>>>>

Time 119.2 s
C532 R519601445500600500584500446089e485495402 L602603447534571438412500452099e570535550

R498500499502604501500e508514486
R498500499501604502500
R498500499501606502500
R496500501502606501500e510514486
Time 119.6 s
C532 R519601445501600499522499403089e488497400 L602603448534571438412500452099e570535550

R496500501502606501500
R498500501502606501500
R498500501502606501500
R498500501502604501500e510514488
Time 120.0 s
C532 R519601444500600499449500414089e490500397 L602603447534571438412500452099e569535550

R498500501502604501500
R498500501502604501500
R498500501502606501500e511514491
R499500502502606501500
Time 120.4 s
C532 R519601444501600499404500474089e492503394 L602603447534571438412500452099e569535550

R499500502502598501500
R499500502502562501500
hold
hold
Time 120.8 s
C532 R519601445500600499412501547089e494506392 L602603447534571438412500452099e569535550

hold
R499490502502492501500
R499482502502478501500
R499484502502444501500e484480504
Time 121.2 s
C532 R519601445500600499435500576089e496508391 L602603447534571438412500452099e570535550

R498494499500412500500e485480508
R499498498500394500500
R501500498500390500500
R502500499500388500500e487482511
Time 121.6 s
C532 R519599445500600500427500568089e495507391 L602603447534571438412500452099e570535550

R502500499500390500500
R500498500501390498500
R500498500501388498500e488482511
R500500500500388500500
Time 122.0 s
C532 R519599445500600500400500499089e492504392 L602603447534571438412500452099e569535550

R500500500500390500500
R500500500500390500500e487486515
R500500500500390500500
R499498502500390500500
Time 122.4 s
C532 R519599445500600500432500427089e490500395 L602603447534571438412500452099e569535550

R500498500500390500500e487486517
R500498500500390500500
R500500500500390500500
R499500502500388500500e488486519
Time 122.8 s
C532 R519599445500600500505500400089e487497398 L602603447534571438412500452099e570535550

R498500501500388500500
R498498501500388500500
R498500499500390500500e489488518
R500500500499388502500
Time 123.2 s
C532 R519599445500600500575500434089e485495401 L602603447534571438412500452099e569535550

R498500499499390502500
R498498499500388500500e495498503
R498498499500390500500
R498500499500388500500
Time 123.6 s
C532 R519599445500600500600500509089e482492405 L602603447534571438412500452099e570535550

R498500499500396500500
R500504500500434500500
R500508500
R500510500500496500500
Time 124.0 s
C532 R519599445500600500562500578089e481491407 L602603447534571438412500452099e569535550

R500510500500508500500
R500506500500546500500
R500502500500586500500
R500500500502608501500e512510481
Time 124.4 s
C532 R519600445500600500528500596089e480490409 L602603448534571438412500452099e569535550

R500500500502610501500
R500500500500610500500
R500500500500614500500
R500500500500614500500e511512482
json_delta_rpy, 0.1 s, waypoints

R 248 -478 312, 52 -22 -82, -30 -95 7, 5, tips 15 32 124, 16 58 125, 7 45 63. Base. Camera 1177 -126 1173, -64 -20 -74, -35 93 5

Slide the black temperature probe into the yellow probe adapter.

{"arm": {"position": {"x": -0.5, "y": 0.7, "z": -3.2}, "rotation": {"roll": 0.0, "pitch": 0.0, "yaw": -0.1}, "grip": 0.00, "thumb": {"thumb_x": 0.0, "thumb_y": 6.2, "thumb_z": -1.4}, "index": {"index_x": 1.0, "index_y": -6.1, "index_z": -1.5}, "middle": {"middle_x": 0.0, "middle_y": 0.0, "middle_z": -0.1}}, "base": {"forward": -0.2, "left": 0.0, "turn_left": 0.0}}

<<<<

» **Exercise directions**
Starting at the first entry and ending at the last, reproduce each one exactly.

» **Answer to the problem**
Time 119.2 s
C532 R519601445500600500584500446089e485495402 L602603447534571438412500452099e570535550

R498500499502604501500e508514486
R498500499501604502500
R498500499501606502500
R496500501502606501500e510514486
Time 119.6 s
C532 R519601445501600499522499403089e488497400 L602603448534571438412500452099e570535550

R496500501502606501500
R498500501502606501500
R498500501502606501500
R498500501502604501500e510514488
Time 120.0 s
C532 R519601444500600499449500414089e490500397 L602603447534571438412500452099e569535550

R498500501502604501500
R498500501502604501500
R498500501502606501500e511514491
R499500502502606501500
Time 120.4 s
C532 R519601444501600499404500474089e492503394 L602603447534571438412500452099e569535550

R499500502502598501500
R499500502502562501500
hold
hold
Time 120.8 s
C532 R519601445500600499412501547089e494506392 L602603447534571438412500452099e569535550

hold
R499490502502492501500
R499482502502478501500
R499484502502444501500e484480504
Time 121.2 s
C532 R519601445500600499435500576089e496508391 L602603447534571438412500452099e570535550

R498494499500412500500e485480508
R499498498500394500500
R501500498500390500500
R502500499500388500500e487482511
Time 121.6 s
C532 R519599445500600500427500568089e495507391 L602603447534571438412500452099e570535550

R502500499500390500500
R500498500501390498500
R500498500501388498500e488482511
R500500500500388500500
Time 122.0 s
C532 R519599445500600500400500499089e492504392 L602603447534571438412500452099e569535550

R500500500500390500500
R500500500500390500500e487486515
R500500500500390500500
R499498502500390500500
Time 122.4 s
C532 R519599445500600500432500427089e490500395 L602603447534571438412500452099e569535550

R500498500500390500500e487486517
R500498500500390500500
R500500500500390500500
R499500502500388500500e488486519
Time 122.8 s
C532 R519599445500600500505500400089e487497398 L602603447534571438412500452099e570535550

R498500501500388500500
R498498501500388500500
R498500499500390500500e489488518
R500500500499388502500
Time 123.2 s
C532 R519599445500600500575500434089e485495401 L602603447534571438412500452099e569535550

R498500499499390502500
R498498499500388500500e495498503
R498498499500390500500
R498500499500388500500
Time 123.6 s
C532 R519599445500600500600500509089e482492405 L602603447534571438412500452099e570535550

R498500499500396500500
R500504500500434500500
R500508500
R500510500500496500500
Time 124.0 s
C532 R519599445500600500562500578089e481491407 L602603447534571438412500452099e569535550

R500510500500508500500
R500506500500546500500
R500502500500586500500
R500500500502608501500e512510481
Time 124.4 s
C532 R519600445500600500528500596089e480490409 L602603448534571438412500452099e569535550

R500500500502610501500
R500500500500610500500
R500500500500614500500
R500500500500614500500e511512482
json_delta_rpy, 0.1 s, waypoints

R 248 -478 312, 52 -22 -82, -30 -95 7, 5, tips 15 32 124, 16 58 125, 7 45 63. Base. Camera 1177 -126 1173, -64 -20 -74, -35 93 5

Slide the black temperature probe into the yellow probe adapter.

{"arm": {"position": {"x": -0.5, "y": 0.7, "z": -3.2}, "rotation": {"roll": 0.0, "pitch": 0.0, "yaw": -0.1}, "grip": 0.00, "thumb": {"thumb_x": 0.0, "thumb_y": 6.2, "thumb_z": -1.4}, "index": {"index_x": 1.0, "index_y": -6.1, "index_z": -1.5}, "middle": {"middle_x": 0.0, "middle_y": 0.0, "middle_z": -0.1}}, "base": {"forward": -0.2, "left": 0.0, "turn_left": 0.0}}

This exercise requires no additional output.